This is correct to a point — if there’s a retaliatory motivation. However, there’s nothing to stop Indonesian authorities from commencing antidumping and countervailing duties investigations on European products.
In terms of following the WTO’s rules, the EU probably should have considered notifying Indonesia and Malaysia of the Renewable Energy Directive Delegated Act in the relevant WTO Committee.
A parallel battle is taking place on the ‘palm oil free’ labels front. As reported last week, the Indonesian Government has banned food labelled as being ‘palm oil-free’. This week, Malaysian supermarket chain Mydin removed products labelled ‘palm oil-free” from its stores. Malaysian Minister of Primary Industries Ms Teresa Kok welcomed the move, and confirmed the Malaysian Government would follow Indonesia with a proposal to ban products with anti-palm oil labels.
These actions led Charles Michel-Geurts, Chargé d’Affaires of the EU Delegation to Indonesia to organise a media briefing in Jakarta and declared that:
“There is no such thing as an EU ban on palm oil nor any trade war”
He also tweeted that “The EU, as a constitution, government, and the member states, has no relation to the ban on palm oil products.”
This is absurd to the extreme. The Commission’s original position on the RED and the Delegated Act was relatively sensible and had no ban on palm oil. The Council and the Parliament shouted the Commission down – and pushed the ban. But according to Michel-Geurts’ logic, the EU government had ‘no relation’ to this. Next, he’ll be suggesting that the EU’s new countervailing duties on biodiesel have nothing to do with the EU.
Palm bans could cost ASEAN USD4.3 billion, reduce smallholder wages by 4.5%
A new paper from Purdue University backs up many of the points the palm oil industry and deforestation experts have been making about using import restrictions against palm oil.

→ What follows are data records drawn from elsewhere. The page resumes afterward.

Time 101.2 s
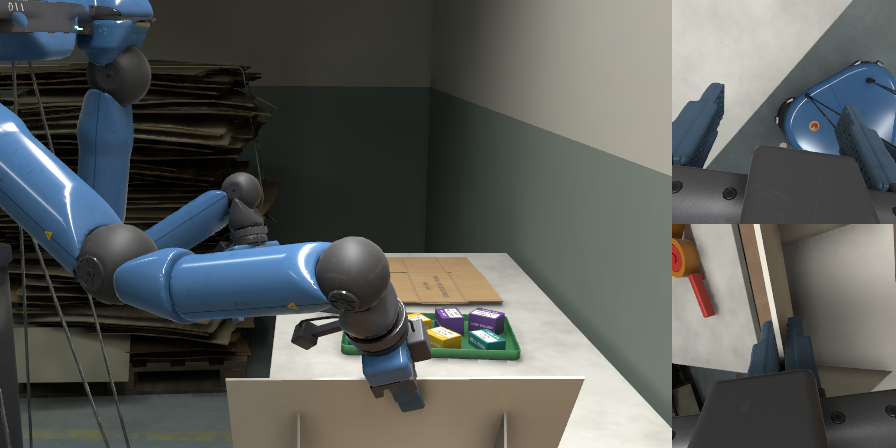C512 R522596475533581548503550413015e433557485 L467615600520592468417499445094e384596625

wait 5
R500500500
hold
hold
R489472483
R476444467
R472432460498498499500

Although conservation advocates argue that halting palm consumption will halt deforestation, anyone close to the ground in a developing country knows how absurd this is. Actors – companies, governments, smallholders, individuals — deforest in order to generate revenue for their family, firm or state-owned enterprise.
The paper models that a trade restriction:
“does not halt deforestation in M&I, as oil palm is not the sole crop being produced. A restriction on the consumption of palm oil produced in M&I supported by an initiative that directly limits deforestation is needed to prevent additional deforestation, carbon emissions, and biodiversity loss. Targeting just a single driver of deforestation in M&I opens room for other drivers of deforestation to operate more actively in the absence of a forest protection plan.”

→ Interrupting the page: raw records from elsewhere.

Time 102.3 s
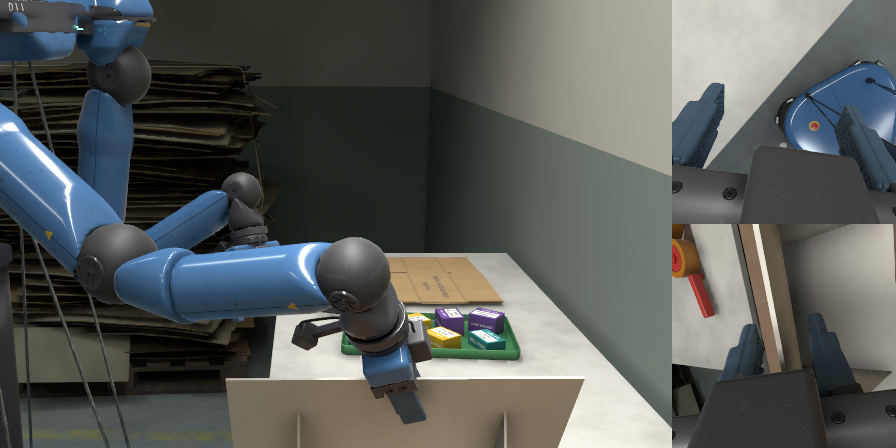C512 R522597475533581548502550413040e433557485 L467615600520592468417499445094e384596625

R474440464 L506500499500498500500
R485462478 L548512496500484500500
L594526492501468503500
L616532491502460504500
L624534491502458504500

The paper goes through three scenarios over the medium term aimed at halting deforestation around palm oil. The first is a tax that aims to cap palm production in Malaysia and Indonesia at 2011 levels, incentivised by a tax over any limits. The second adds an incentive for reduced deforestation payments. The third is the introduction of an effective ban on palm oil use in the rest of the world.
The first scenario doesn’t stop deforestation, as actors switch to other crops. It does, however, push prices of palm oil up, and increases taxation revenue in Malaysia and Indonesia.
The second scenario does preserve forests, simply because it provides incentive payments to not deforest. Although overall welfare in Malaysia and Indonesia goes up, the wage rate in the agricultural sector decreases significantly. We’ve seen this before in payment systems for REDD (reduced emissions from deforestation and forest degradation), which effectively pay farmers in countries not to expand cropland.
Finally, the third scenario – which is closer to what the EU is aiming for with its approach on palm oil — doesn’t reduce deforestation, pushes the prices of all vegetable oils up and reduces global welfare significantly.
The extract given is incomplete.